Toepassing van de doelmatigheidsgrens is niet aan de orde wanneer de aanwijzing van een vergoeding of verstrekking aan de gebruikelijkheidseis voldoet. In casu is de doelmatigheidsgrens niet aan de orde voor het totale bedrag aan vergoedingen en verstrekkingen (€ 2.000). Voor de eindejaarsuitkering (€ 2.100) kan een beroep worden gedaan op de doelmatigheidsgrens. Omdat hiervan nog geen gebruik is gemaakt, mag de eindejaarsuitkering in zijn geheel worden aangewezen als eindheffingsbestanddeel.
Voorbeeld 3
Een werkgever heeft een bonus ten bedrage van € 2.000 aangewezen als eindheffingsbestanddeel. Daarnaast organiseert de werkgever extern een groot personeelsfeest ter waarde van € 500 per werknemer, ontvangt iedere werknemer een kerstpakket van € 100 per werknemer en krijgt iedere werknemer een extern preventief medisch onderzoek (hierna: PMO) aangeboden ter waarde van € 200. Het totale bedrag aan vergoedingen en verstrekkingen is € 2.800. Het is niet duidelijk of de aanwijzing van voornoemde vergoedingen en verstrekkingen voldoet aan de gebruikelijkheidseis.
Voor de toepassing van de doelmatigheidsgrens is niet van belang om welke soort kosten het gaat. Voor de bepaling of de doelmatigheidsgrens wordt overschreden, moeten de aangewezen loonbestanddelen (met uitzondering van de gericht vrijgestelde vergoedingen/verstrekkingen en de aanwijzingen die aan de gebruikelijkheidseis voldoen) tezamen in aanmerking worden genomen. De doelmatigheidsgrens is immers niet bedoeld om vele duizenden euro’s van loonbestanddelen in geld over te hevelen naar eindheffingsbestanddelen (Kamerstukken I 2014/15, 34002, nr. D, p. 16-17). Daarnaast strookt een benadering per kostenpost niet met het uitgangspunt van de werkkostenregeling dat irrelevant is wat de aard van het loonbestanddeel is (Kamerstuk II 2014/15, 34002, nr. 10, p. 65). In casu mag in beginsel slechts € 2.400 worden aangewezen als eindheffingsbestanddeel. Het is hier niet uitgesloten dat de aanwijzing van een vergoeding en/of verstrekking voldoet aan de gebruikelijkheidseis (bijvoorbeeld het kerstpakket van € 100) of dat aan de voorwaarden van een gerichte vrijstelling (bijvoorbeeld het PMO van € 200) wordt voldaan. Als de aanwijzing voldoet aan de gebruikelijkheidseis of aan de voorwaarden van een gerichte vrijstelling wordt voldaan, wordt voor de beoordeling of de € 2.400 grens wordt overschreden de betreffende vergoeding en/of verstrekking buiten beschouwing gelaten (zie voorbeeld 1 en 2).
Voorbeeld 4
Een werkgever besluit de bonusuitkering van alle werknemers aan te wijzen als eindheffingsbestanddeel. De omvang van de uitkering varieert tussen de € 1.000 en € 8.000.
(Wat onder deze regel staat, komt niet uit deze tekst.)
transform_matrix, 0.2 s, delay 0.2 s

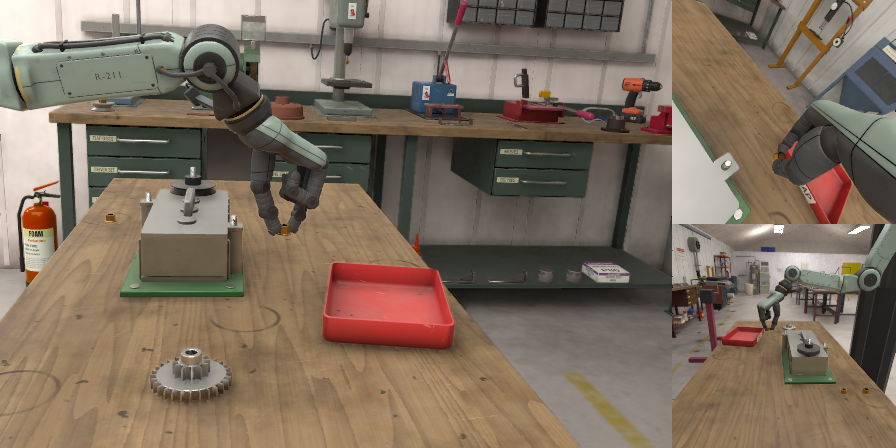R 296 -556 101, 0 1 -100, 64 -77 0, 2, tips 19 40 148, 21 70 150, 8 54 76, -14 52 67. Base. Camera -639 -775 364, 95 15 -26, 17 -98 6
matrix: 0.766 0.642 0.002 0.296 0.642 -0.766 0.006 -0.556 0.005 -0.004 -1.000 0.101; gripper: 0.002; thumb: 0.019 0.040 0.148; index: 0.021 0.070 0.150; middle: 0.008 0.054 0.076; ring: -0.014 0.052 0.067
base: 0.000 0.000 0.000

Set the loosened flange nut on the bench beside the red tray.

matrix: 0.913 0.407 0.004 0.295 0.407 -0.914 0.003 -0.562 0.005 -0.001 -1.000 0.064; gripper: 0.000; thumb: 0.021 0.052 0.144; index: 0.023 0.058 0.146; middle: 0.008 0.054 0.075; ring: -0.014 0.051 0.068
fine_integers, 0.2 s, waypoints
Toepassing van de doelmatigheidsgrens is begrensd. Hierop kan alleen een beroep worden gedaan, voor zover de loonbestanddelen tezamen niet meer bedragen dan € 2.400. Zie Kamerstukken I 2014/15, 34002, nr. D, p. 16-17. In casu betekent dit dat bij een bonus van bijvoorbeeld € 3.000 slechts voor € 2.400 gebruik kan worden gemaakt van de doelmatigheidsgrens.